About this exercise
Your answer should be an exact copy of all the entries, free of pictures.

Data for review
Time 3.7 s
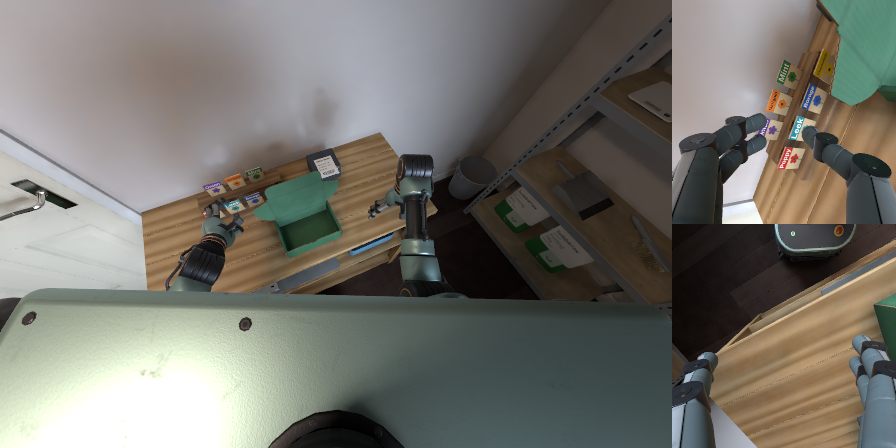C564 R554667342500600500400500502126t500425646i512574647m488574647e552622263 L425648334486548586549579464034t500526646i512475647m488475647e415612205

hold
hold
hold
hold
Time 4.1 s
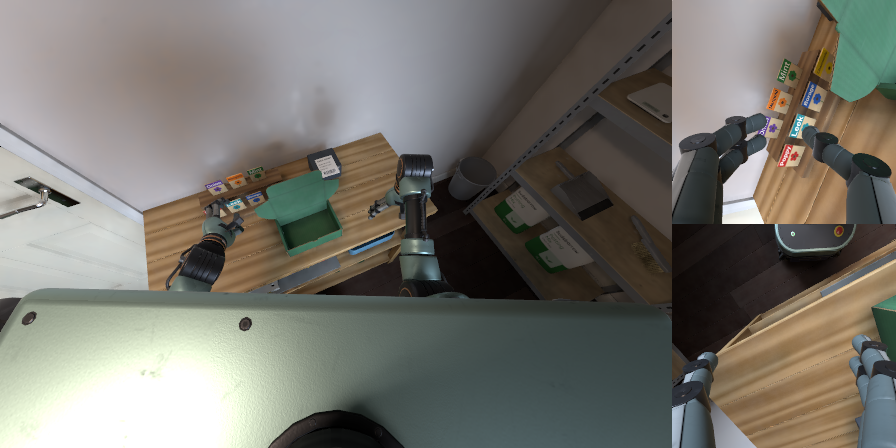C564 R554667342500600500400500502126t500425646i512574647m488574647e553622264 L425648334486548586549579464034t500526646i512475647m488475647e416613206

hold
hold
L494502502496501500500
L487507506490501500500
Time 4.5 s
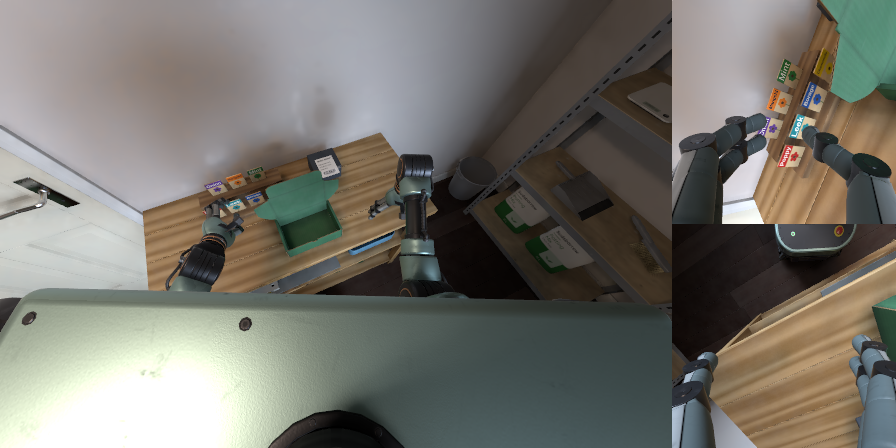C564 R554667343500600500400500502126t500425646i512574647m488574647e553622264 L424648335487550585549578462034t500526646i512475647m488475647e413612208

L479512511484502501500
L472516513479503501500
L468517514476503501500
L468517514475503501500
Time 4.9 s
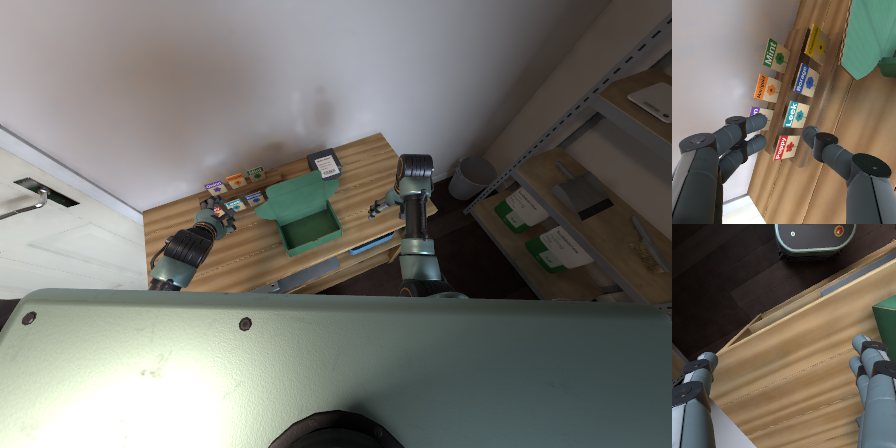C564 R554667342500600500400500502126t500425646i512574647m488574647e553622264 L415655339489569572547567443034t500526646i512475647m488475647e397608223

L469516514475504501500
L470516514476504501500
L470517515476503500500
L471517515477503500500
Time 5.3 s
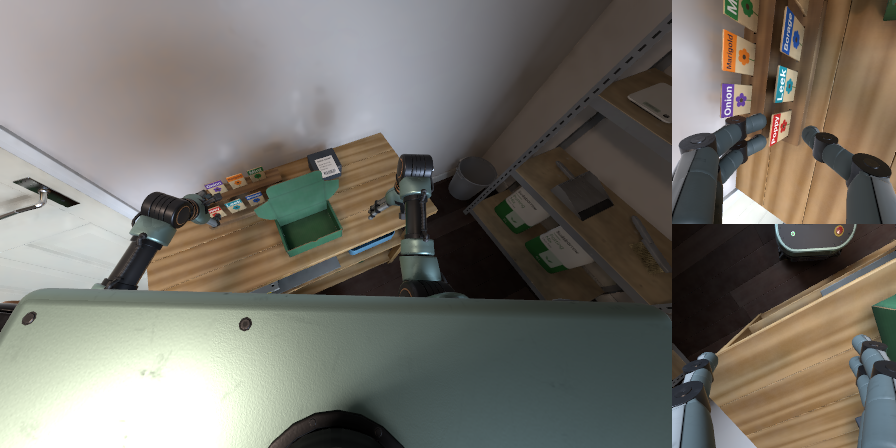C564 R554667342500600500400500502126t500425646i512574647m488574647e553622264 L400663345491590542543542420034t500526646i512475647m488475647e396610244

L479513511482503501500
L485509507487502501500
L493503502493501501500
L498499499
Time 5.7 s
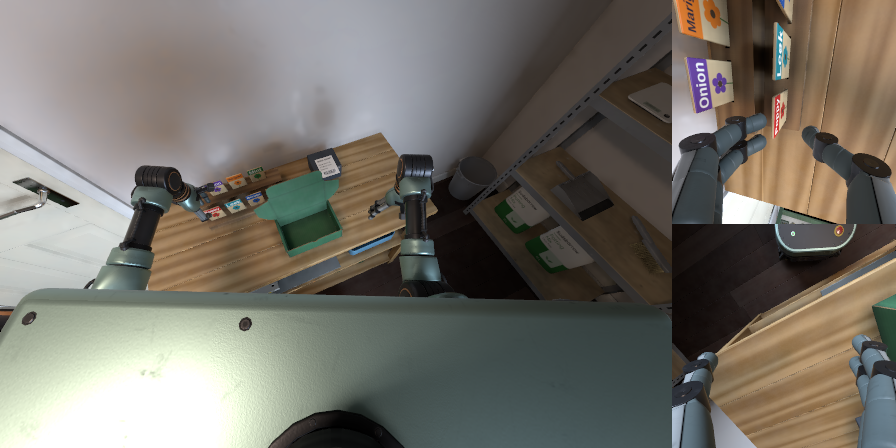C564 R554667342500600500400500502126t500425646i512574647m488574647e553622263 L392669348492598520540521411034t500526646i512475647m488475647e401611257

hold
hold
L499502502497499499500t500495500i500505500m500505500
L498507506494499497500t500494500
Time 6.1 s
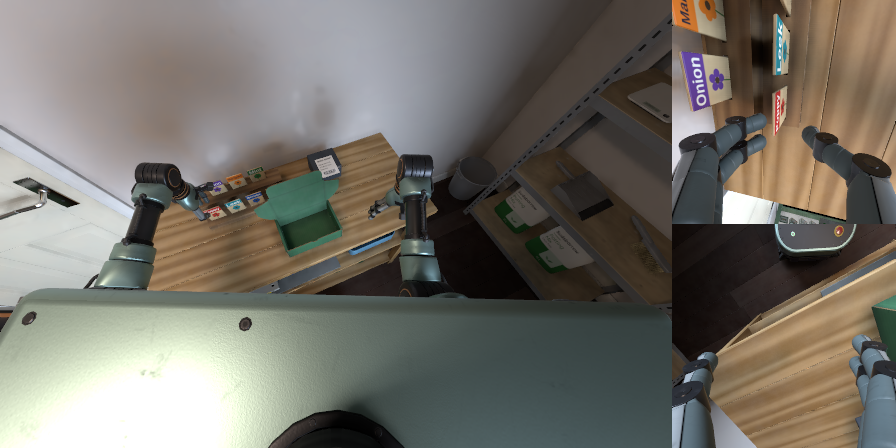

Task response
Time 3.7 s
C564 R554667342500600500400500502126t500425646i512574647m488574647e552622263 L425648334486548586549579464034t500526646i512475647m488475647e415612205

hold
hold
hold
hold
Time 4.1 s
C564 R554667342500600500400500502126t500425646i512574647m488574647e553622264 L425648334486548586549579464034t500526646i512475647m488475647e416613206

hold
hold
L494502502496501500500
L487507506490501500500
Time 4.5 s
C564 R554667343500600500400500502126t500425646i512574647m488574647e553622264 L424648335487550585549578462034t500526646i512475647m488475647e413612208

L479512511484502501500
L472516513479503501500
L468517514476503501500
L468517514475503501500
Time 4.9 s
C564 R554667342500600500400500502126t500425646i512574647m488574647e553622264 L415655339489569572547567443034t500526646i512475647m488475647e397608223

L469516514475504501500
L470516514476504501500
L470517515476503500500
L471517515477503500500
Time 5.3 s
C564 R554667342500600500400500502126t500425646i512574647m488574647e553622264 L400663345491590542543542420034t500526646i512475647m488475647e396610244

L479513511482503501500
L485509507487502501500
L493503502493501501500
L498499499
Time 5.7 s
C564 R554667342500600500400500502126t500425646i512574647m488574647e553622263 L392669348492598520540521411034t500526646i512475647m488475647e401611257

hold
hold
L499502502497499499500t500495500i500505500m500505500
L498507506494499497500t500494500
Time 6.1 s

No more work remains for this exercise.